I believe the biggest secret the !Kung know is that all their baby soothing methods share a common thread: They imitate the uterus and provide babies the comfort of the fourth trimester.
Compared to our infants, !Kung babies may be deprived of many material possessions, but compared to the !Kung, our babies are deprived of an important “maternal” possession—long hours of being in our arms. While !Kung mothers are with their infants almost nonstop, studies in the United States show that we leave our young babies alone for up to sixteen hours a day. I’m afraid that for many newborns, this abrupt transfer from cozy womb to empty room ends up making them terribly upset.
For the first few months of life, we need to treat our babies the way our ancient ancestors treated theirs thousands of years ago, with the reassuring rhythms of the fourth trimester. In other words, we should no longer mistake our newborns for little horses. Rather, we should treat them like little kangaroos! Kangaroos “know” their babies need a few more months of TLC before they’re ready to get hoppin’, so they welcome them into the pouch the moment they’re born. Likewise, we need to offer our sweet newborns “pouches” of prolonged holding, rocking, shushing, and warmth. If you do this you’ll be amazed. Once you master the skill of imitating the womb, you’ll be able to do exactly what !Kung moms do: settle your baby’s cries in minutes!

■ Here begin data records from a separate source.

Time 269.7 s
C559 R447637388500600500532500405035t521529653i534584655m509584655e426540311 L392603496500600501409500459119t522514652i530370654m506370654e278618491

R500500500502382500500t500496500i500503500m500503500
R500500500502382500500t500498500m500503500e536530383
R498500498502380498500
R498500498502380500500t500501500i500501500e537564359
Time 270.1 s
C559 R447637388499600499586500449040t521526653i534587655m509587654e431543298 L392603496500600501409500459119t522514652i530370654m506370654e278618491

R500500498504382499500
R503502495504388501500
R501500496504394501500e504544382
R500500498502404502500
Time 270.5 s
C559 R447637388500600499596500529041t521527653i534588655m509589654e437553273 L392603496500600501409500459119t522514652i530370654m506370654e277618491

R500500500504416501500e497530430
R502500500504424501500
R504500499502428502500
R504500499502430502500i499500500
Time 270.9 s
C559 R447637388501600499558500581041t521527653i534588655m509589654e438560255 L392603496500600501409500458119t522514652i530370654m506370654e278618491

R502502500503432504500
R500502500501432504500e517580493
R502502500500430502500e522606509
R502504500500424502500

Imitating the womb to calm colic isn’t the only ancient wisdom that has been ignored by our culture. Over the past fifty years, researchers have carefully proved the benefits of another prehistoric skill, breast-feeding, which was rescued from the brink.
Within days of your baby’s birth, your breast milk appears, as if by magic. It’s exactly what the doctor, and your baby, ordered. This sweet, nutritious, easy-to-digest food gives your newborn an almost constant flow of nourishment, just like she had inside the womb.

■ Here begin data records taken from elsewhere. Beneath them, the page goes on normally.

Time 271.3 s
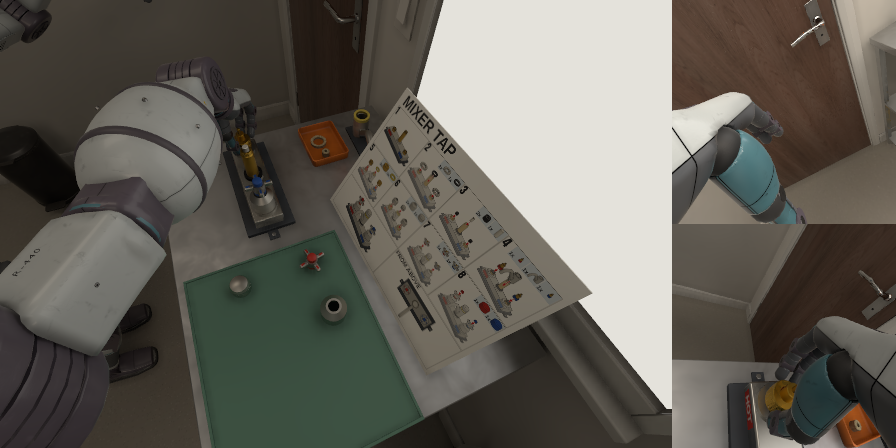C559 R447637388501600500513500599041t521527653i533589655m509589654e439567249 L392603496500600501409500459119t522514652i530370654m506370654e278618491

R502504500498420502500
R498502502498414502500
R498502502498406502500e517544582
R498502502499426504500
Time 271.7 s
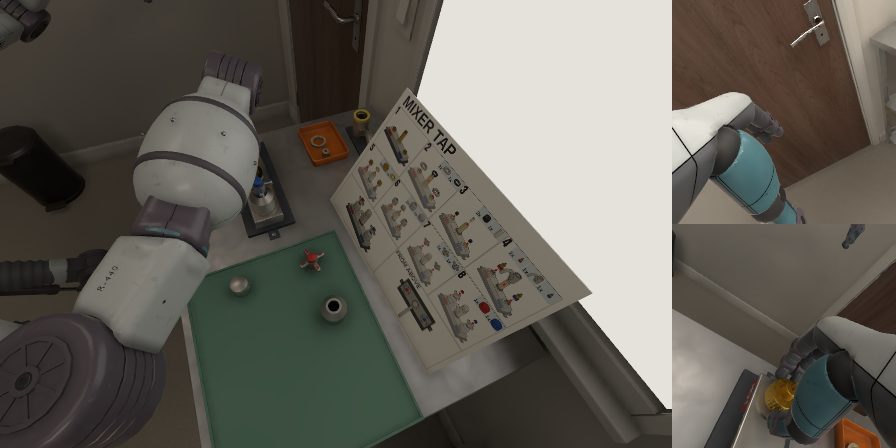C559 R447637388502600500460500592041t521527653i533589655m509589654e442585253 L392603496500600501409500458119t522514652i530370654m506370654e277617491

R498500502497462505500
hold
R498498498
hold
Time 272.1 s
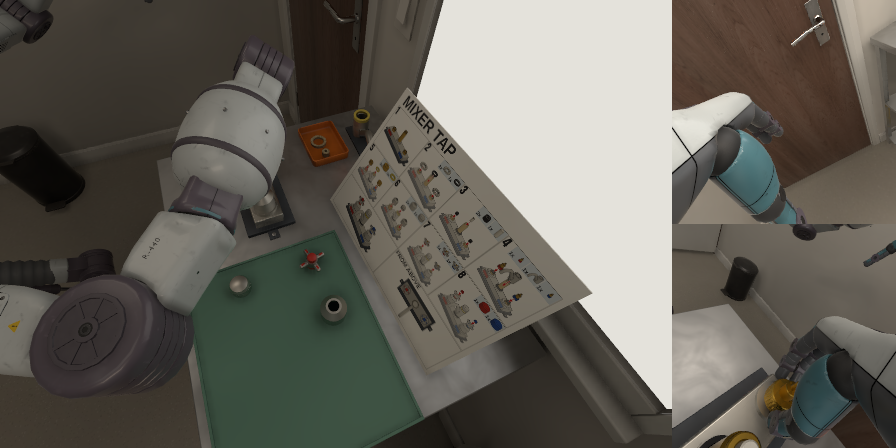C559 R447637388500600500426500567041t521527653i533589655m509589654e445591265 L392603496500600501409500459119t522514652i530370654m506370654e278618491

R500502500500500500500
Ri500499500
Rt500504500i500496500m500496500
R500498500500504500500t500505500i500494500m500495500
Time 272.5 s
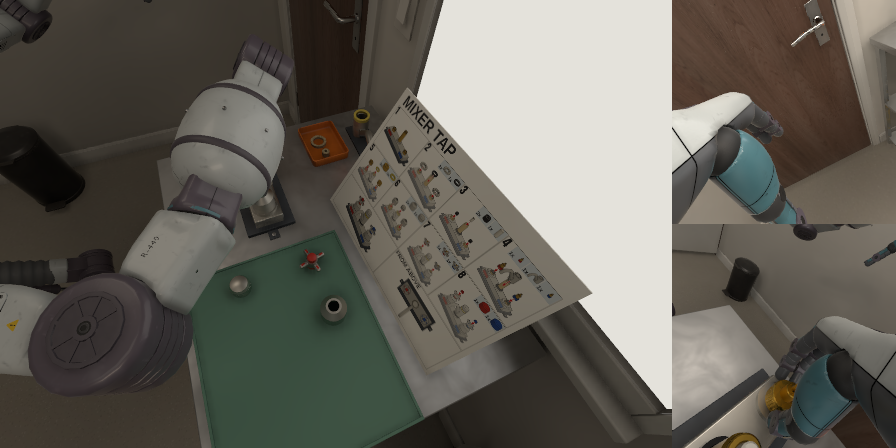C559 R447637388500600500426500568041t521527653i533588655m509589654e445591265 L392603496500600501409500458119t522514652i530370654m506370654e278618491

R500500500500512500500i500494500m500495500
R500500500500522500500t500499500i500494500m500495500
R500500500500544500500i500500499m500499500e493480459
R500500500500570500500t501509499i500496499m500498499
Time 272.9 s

Early in the 1900s, after millions of years of being developed to perfection, mother’s milk was suddenly abandoned in many parts of the world. It was nudged aside by mass-produced artificial formula that was promoted as equally healthful and more hygienic than mother’s milk. Many women were convinced that scientists knew better than nature. They fed their babies formula, mistakenly believing that the product of a chemist was better than the old-fashioned product of their own breasts.
Mothers asked their doctors for medicine to dry up their breast milk and to recommend their favorite commercial formula. By the 1950s, breast-feeding became so rare in America that the women who tried it were considered radical or eccentric.

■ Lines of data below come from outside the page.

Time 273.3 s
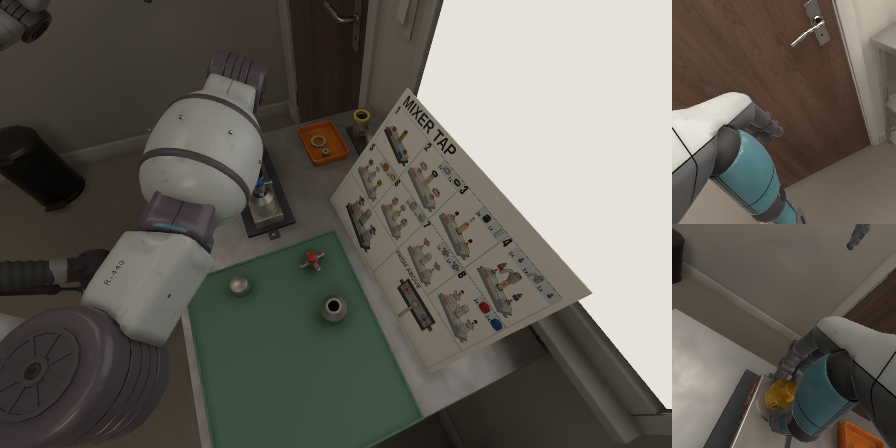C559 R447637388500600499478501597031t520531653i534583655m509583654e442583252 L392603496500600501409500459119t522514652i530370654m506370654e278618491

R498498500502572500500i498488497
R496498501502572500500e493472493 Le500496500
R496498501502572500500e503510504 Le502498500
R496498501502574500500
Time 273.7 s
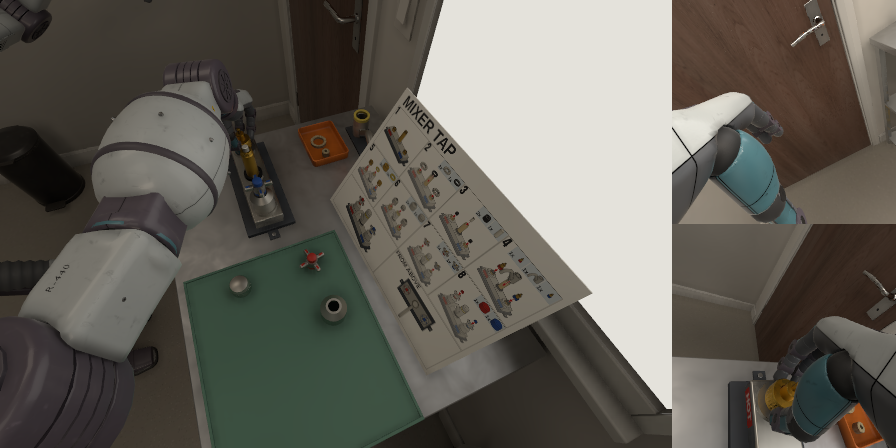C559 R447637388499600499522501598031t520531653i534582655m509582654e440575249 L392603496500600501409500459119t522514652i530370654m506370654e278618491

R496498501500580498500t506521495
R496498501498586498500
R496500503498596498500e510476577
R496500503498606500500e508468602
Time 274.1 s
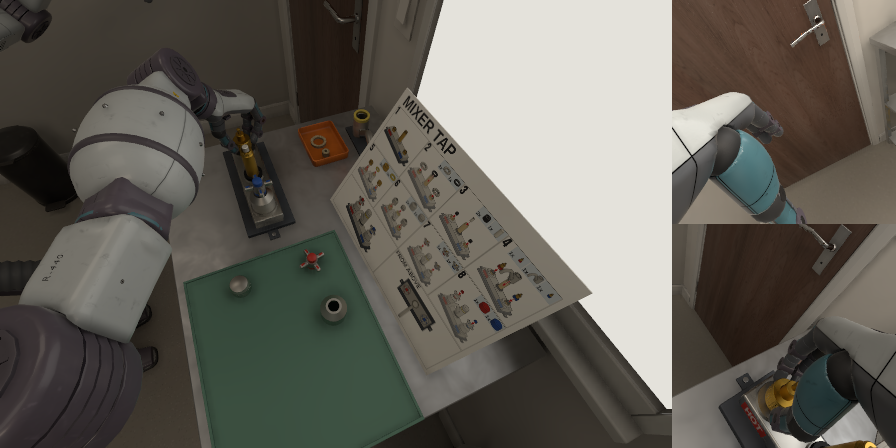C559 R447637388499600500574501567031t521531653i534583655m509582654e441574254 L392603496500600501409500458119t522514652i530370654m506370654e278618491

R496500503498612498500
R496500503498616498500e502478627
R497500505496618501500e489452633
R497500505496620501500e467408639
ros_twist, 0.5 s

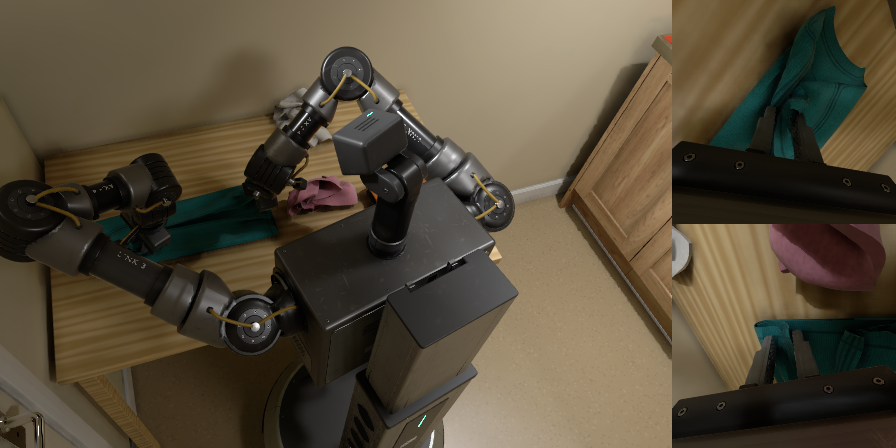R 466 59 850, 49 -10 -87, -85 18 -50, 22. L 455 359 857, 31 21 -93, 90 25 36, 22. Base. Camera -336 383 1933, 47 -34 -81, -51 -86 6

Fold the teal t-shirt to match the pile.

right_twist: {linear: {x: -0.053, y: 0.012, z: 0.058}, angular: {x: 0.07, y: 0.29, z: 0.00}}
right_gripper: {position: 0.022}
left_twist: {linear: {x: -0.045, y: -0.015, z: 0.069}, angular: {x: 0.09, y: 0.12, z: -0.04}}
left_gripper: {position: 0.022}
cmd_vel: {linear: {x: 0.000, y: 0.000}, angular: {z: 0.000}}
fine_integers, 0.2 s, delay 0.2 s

Moms who still wanted to breast-feed often failed because they had no personal experience and little professional guidance. As unbelievable as it sounds, within two generations our culture almost lost this basic human ability that had sustained our species for millions of years! Fortunately, many committed women (and men) were appalled by this lack of support. Through their great efforts, groups like La Leche League were launched and specialists were trained to help new mothers rediscover this wonderful skill.
In recent years, public interest in breast-feeding has dramatically rebounded, spurred by an avalanche of research revealing the shortcomings of formula and the benefits of breast milk. Scientific studies show that breast milk helps build babies’ brains, boosts their immunity, protects them against diabetes, and lowers a woman’s risk of breast and ovarian cancer. Today, breast milk is so universally accepted as the preferred food for babies that even formula companies recommend women use their product only if they can’t breast-feed.
I’m thankful we have excellent artificial formulas to feed babies who are unable to feed at their mother’s breast. However, all medical groups agree, if you can do it, “breast is best” for feeding your baby.